Question: Practice Problem 1 : XLF Inc. is a publicly listed entity operating in Calgary, Alberta. XLF is a resource exploration company. Recently, the energy industry

Practice Problem 1:
XLF Inc. is a publicly listed entity operating in Calgary, Alberta. XLF is a resource exploration company. Recently, the energy industry has experienced many disruptive changes, particularly in regard to the price of oil. XLF is preparing for the annual year-end audit, and the controller is analyzing her options regarding recording a provision related to a recently orphaned (abandoned) well.
The controller expects that materiality will be $250,000, which is the materiality from last years audit. The reports from the geologists estimate that the cost to remediate one orphan well could range from $180,000 to $300,000.
XLF has struggled with profitability this year. The CFO stated at the last board meeting that all employees have a responsibility to control costs to help to restore XLFs profitability and, in turn, the share price. To do her part to help the companys profitability, the controller decides not to record the provision for the orphan well.
Also, during the last board meeting, the board of directors stated its concern regarding the price of oil and the impact that this could have on revenues in the upcoming year
Required:
(a) Who are the users of the financial statements for XLF? Consider both external and internal users.

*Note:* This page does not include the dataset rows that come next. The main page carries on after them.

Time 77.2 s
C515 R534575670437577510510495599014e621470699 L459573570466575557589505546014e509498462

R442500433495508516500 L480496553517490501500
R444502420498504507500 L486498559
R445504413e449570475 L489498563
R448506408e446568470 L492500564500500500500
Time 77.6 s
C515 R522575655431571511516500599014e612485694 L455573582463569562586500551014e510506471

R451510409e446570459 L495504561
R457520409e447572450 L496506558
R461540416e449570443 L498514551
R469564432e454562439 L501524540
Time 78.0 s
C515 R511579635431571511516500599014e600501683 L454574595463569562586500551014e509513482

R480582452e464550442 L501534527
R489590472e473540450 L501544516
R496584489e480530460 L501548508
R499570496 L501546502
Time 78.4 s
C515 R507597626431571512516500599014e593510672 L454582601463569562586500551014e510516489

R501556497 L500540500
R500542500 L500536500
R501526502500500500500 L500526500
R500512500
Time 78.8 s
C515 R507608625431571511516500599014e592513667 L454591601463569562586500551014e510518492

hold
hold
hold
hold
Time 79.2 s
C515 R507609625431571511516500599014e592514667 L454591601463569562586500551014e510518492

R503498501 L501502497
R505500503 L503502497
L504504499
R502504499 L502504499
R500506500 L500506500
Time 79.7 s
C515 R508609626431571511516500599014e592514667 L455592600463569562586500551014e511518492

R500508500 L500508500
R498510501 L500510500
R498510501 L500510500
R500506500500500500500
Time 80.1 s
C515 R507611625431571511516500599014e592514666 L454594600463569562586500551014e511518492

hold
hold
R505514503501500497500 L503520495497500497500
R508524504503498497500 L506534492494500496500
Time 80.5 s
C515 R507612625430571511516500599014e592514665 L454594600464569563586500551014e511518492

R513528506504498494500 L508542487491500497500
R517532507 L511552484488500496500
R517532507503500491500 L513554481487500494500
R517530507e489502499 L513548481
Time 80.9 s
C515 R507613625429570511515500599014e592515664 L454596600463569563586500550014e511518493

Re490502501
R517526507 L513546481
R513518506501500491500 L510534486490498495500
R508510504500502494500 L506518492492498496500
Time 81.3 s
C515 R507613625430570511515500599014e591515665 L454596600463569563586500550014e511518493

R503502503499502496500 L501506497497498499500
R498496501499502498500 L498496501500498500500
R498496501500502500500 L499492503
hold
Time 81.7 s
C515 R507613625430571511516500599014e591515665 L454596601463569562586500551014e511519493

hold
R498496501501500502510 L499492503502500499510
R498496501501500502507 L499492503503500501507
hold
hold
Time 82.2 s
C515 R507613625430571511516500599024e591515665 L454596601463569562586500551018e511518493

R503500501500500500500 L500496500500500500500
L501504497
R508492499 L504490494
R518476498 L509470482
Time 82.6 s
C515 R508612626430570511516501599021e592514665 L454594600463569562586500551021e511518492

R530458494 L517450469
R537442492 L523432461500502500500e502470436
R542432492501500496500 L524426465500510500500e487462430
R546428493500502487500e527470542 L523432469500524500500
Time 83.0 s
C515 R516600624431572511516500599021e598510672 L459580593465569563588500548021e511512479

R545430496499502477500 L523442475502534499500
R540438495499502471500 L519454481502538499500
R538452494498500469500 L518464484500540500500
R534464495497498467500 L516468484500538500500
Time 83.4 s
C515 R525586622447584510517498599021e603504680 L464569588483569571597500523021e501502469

b) The Conceptual Framework for Financial Reporting discusses the need for relevance and faithful representation as fundamental qualitative characteristics of financial information.
i. If the controller does not record the provision for the orphan well, is relevance of the financial information achieved? Why or why not? (Consider materiality in your response.)
ii. If the controller omits the provision from the financial statements, this will have an impact on which of the three attributes of faithful representation?
c) The board of directors is required to complete a going-concern assessment. Which sources of information should the board review in performing their assessment of going concern?